Simplest option could be to create variables in the object that store each piece of data, but that doesnt really deal with the issue of having individual game stats conditionally accessible (ie when shots are available, or shots per period breakdown is available)

A more sophisticated way of doing this could be to create a 2D dictionary, ie something like
{"tierI": {"Date":"01/11/61", "Venue":"Maple Leaf Gardens", "Home":{"Team Name": "Toronto Maple Leafs", "Team Score":3}, "Visitor":{"Team Name": "Montreal Canadiens", "Team Score":2}, "link":"http://www.flyershistory.com/cgi-bin/poboxscore.cgi?H19610029"}}

that can be used to access conditional data with a try catch block catching KeyError exceptions as a standard way of indicating that a piece of data is not available.
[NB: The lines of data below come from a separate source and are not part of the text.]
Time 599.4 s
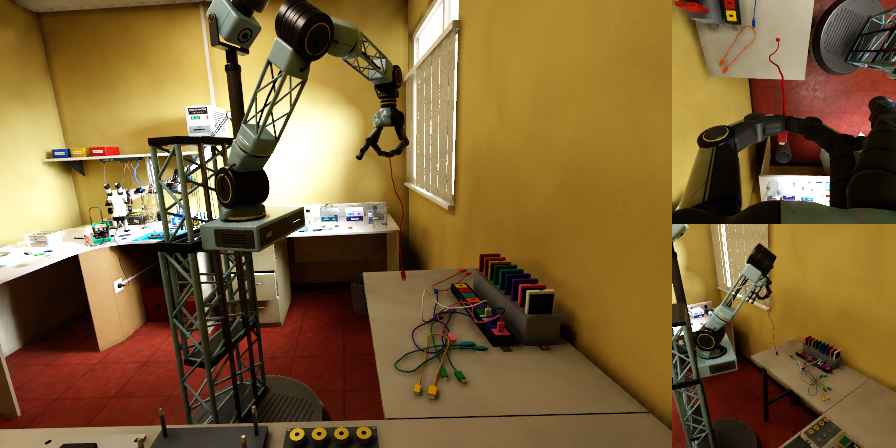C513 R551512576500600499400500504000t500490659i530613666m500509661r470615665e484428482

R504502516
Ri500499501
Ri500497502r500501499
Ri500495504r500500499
The actual code will probably look somewhat different, given that watMu teams dont have home and away teams, maybe a "ThisTeam", & "ThatTeam" sort of thing instead of "Home" & "Visitor", but the general concept is the same.

This idea could be considered a general solution to #94, since it should be possible to query a game by stat name

However, it probably should be considered that catching exceptions as a standard will probably not work well because of how slow exception catching is from a performance perspective. A better solution will probably be to build a list of available keys from the dictionary, then precheck the list before querying, something like

isStatAvailable("statname")
getStat("statname")

this could also be used to do some screwy optimization, ie when calling stats at tier II and above, the call returning that stat first checks to see if the value is stored in the dict (unless a refresh flag is true), if it is in the dict, it just returns whatevers in the dict, if not, it calculates whatever its supposed to calculate, then stores that value in the dict to reduce runtime. Might improve speed & responsiveness quite a bit.